Recruitment• 3 Min read

31st March 2020

COVID-19 – 7 ways to keep employees motivated while they work from home

COVID-19 is providing challenges for every aspect of life. Something businesses are having to adapt to is entire workforces working remotely in order to protect their staff and the wider community. Remote working can present challenges, especially when it comes to workforce engagement and team morale. Here are our top 7 tips on how to best engage a remote team.

Stay connected and communicate frequently

It’s important to keep in touch with your employees while you all work remotely, whether that’s via email, text message, Whatsapp group or video conferencing. The added benefit of video conferencing is that you’re seeing the person on the other end, which in times of isolation could benefit the wellbeing of individuals who are spending a lot of time alone. Without the usual office interactions of shared cigarette breaks or meeting in the kitchen to make a coffee, individuals can feel like they are stuck out on a limb and that their professional progress is stagnating. This can make people feel incredibly demotivated and is easily counteracted with a solid communication stragety in place for remote workers. Connecting in different ways can be extrememly positive as it fosters a ‘we are all in this together’ mindset.

Regular check-ins and debriefs

There’s a fine balance mastering how often you should catch up with your employees while working remotely. As long as people have clear goals and plans for their days/weeks and know they can come to you for support, advice or guidance on tasks, there’s no issue with you leaving them to it. At the end of the week, get everyone in your team on a video call and run through how the week went, how they’re finding working in isolation and discuss plans for weekends! Why not bring your team together once a day by holding a ‘tea break’ together via video chat or host a quiz or challenge!


Instead of creating a regimented day plan like employees might have in the office, why not set expectations of tasks that need to be completed by the end of the day or week. That way, the power is on the employee to get the tasks done – however they want to it done. Some tasks are obviously more vital to keeping a business running than others and there should be a system in place to ensure these tasks takes priority.


Foster a growth mindset

Whilst working remotely, many of the usual facets of every day office life can be forgotten, and this can often include recognising personal and professional achievements. If your workforce are used to being motivated via incentives, weekly meetings or regular performance reviews, it’s vital to keep those elements in place, even if they have to be approached in a different way. Even well-established teams require both challenge and recognition to prevent lethargy and demotivation from setting in. Fostering a growth mindset can come in incredibly handy in preparing for unprecedented situations. Viewing each new challenge as an opportunity to stretch outside of the comfort zone can make the experience a learning one. Encouraging thinking outside of the comfort zone and focusing on potential means the team will be less afraid to take risks, and more likely to break free of the usual processes, maybe even finding new and more efficient ways to achieve the same goal. There is more information on the growth mindset here.

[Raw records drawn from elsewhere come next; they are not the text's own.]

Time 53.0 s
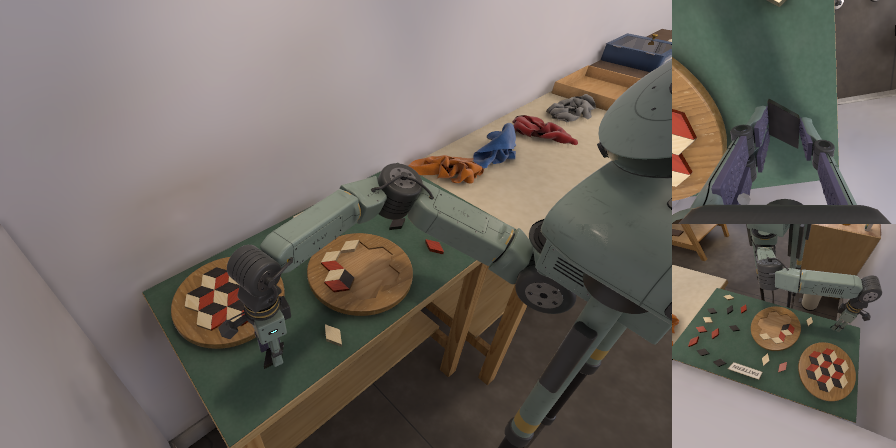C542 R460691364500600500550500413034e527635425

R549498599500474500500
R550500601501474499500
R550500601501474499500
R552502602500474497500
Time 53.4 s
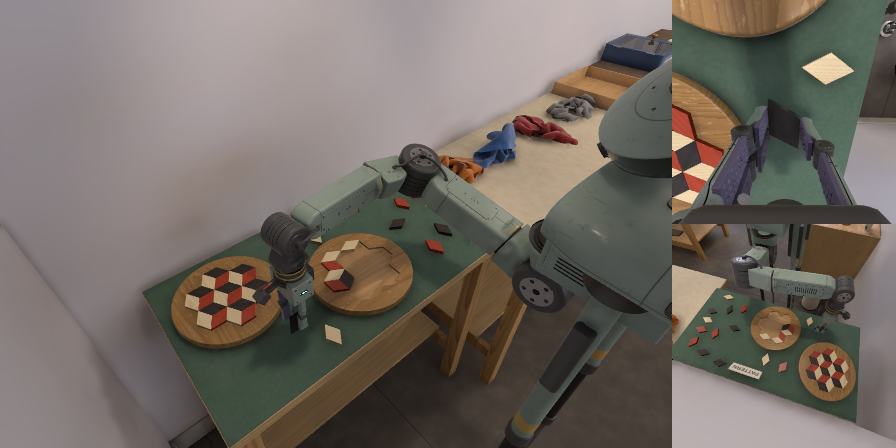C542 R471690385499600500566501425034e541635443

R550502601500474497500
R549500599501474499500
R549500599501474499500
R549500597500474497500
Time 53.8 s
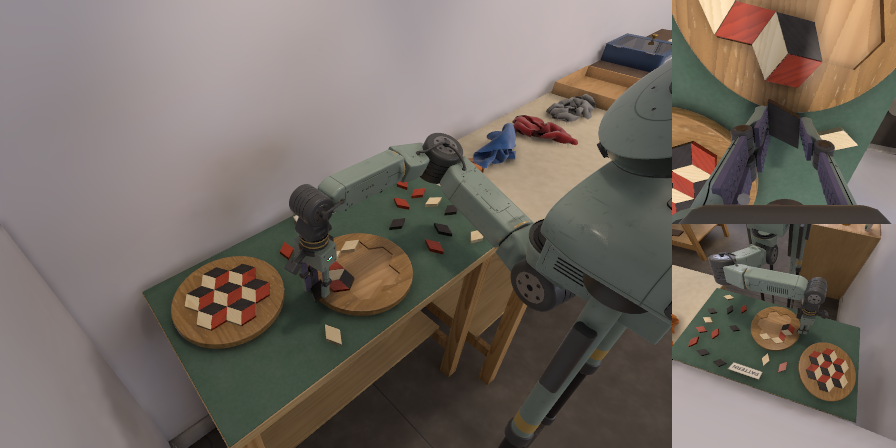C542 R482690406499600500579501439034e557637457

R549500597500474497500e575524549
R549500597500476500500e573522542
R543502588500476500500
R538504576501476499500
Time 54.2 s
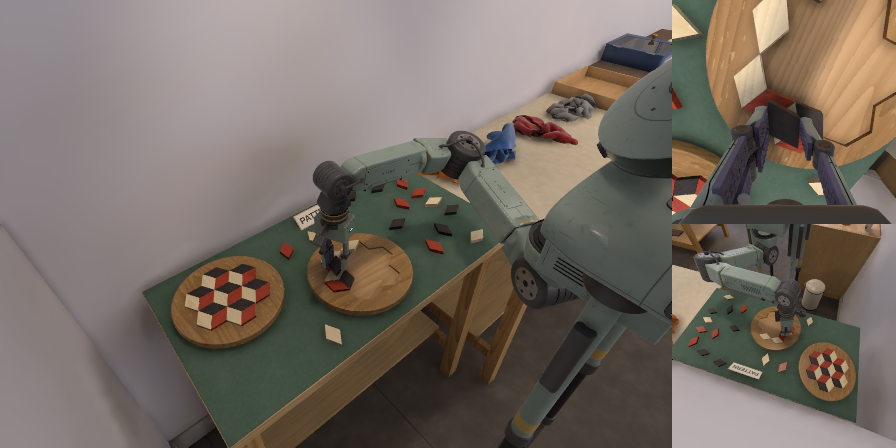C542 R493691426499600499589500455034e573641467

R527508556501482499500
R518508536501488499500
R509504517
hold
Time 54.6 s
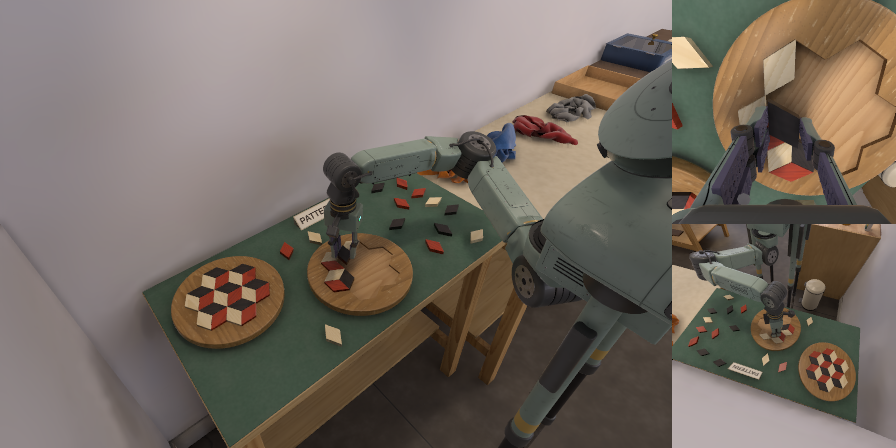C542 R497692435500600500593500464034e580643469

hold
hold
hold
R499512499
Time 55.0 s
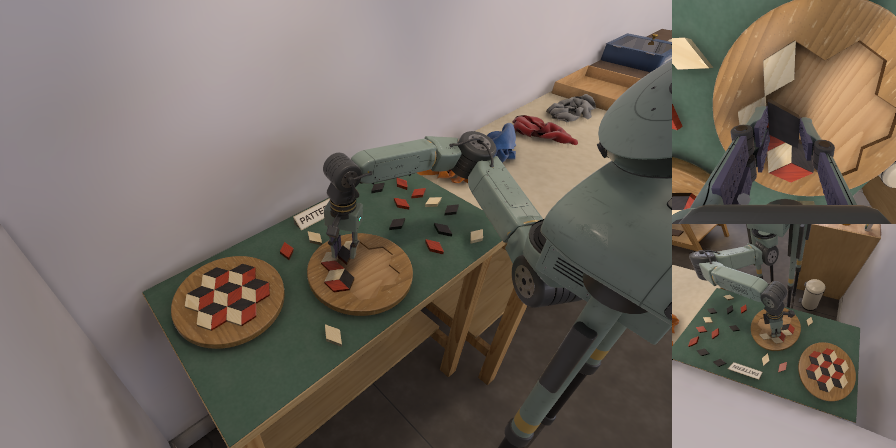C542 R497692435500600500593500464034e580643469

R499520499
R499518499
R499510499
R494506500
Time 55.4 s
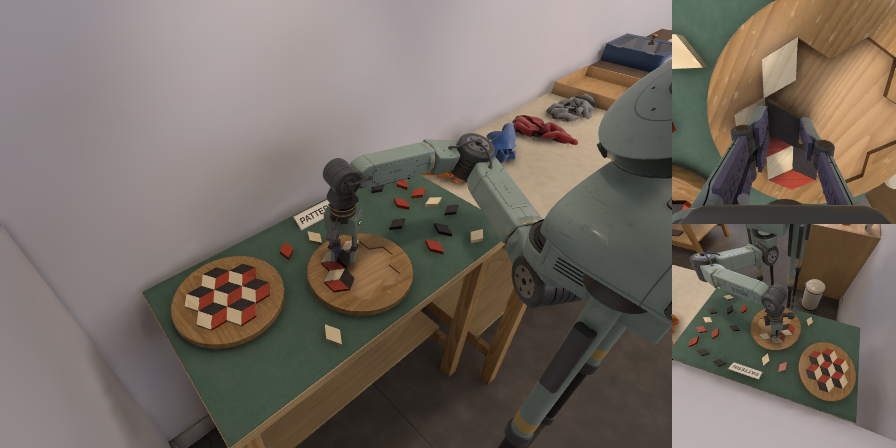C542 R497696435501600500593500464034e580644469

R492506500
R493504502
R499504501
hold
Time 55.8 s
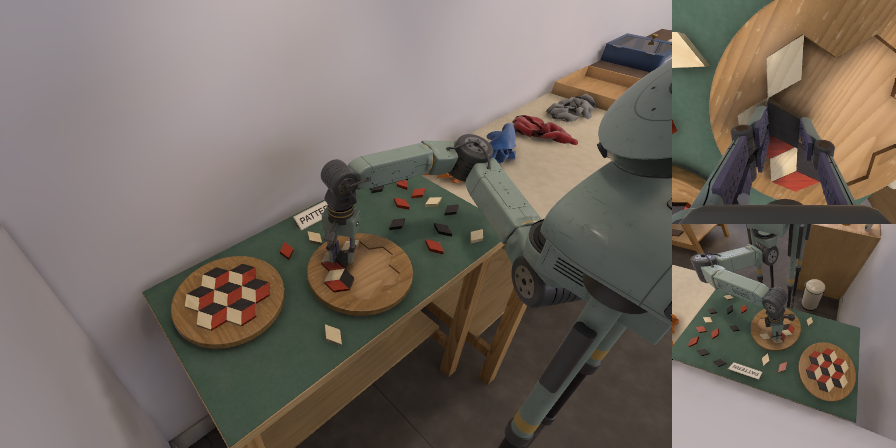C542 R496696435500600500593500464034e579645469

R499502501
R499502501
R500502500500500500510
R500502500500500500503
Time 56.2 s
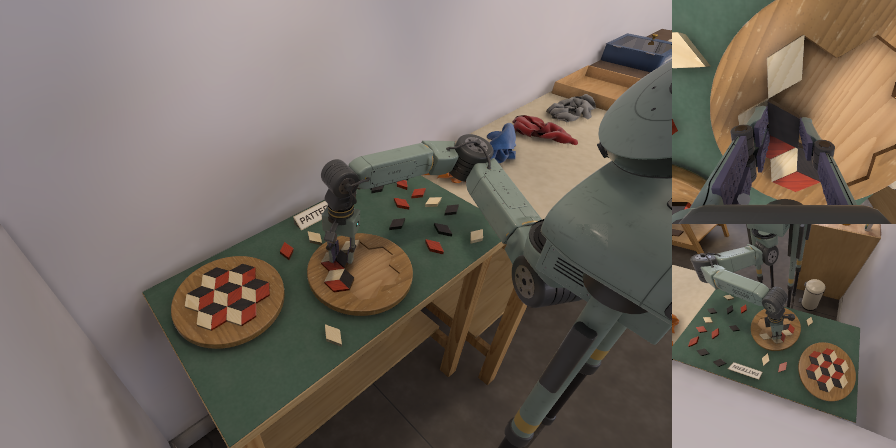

The Growth Mindset turns failures into positives as seens them as an opportunity to learn and grow. Enabling individuals to try new things that might fail, stretches their boundries and encourages out-of-the-box thinking, which are essential in overcoming new challenges posed by the current situation. Make sure the team know they won’t be penalised for trying new ideas.
Although being stuck at home for a long period of time could be frustrating and lead to a lethagic and demotivated workforce, approaching team management with a growth mindset allows staff to take advantage of the opportunities to develop new skills, both personal and professional. You could even end up with a more connected and successful workforce.

Manage accomplishments not activity

Most managers who have been trained in the Growth Mindset and current ways of working know that micromanaging your team, whether in the office or remotely, is a surefire way to demotivate them. Working from home has many more distractions than the usual office environment, and there may be a temptation to constantly check in with team members to make sure they are are on task. Micromanagent has proven over and over again to have negative implications for both long and short term motivation. Enable autonomous working by setting group and individual goals and schedule time to catch up on progress. Once team members are free to plan and deliver work on their own schedule, they are able to implement their own, individual ways of working which could have a long term impact on overhauling business processes. Being given the freedom to work at their own pace and chose when to switch between tasks can be highly motivating for individuals and it’s essential to tap into that enthusiasm when you are keeping a workforce motivated for a long period of time remotely.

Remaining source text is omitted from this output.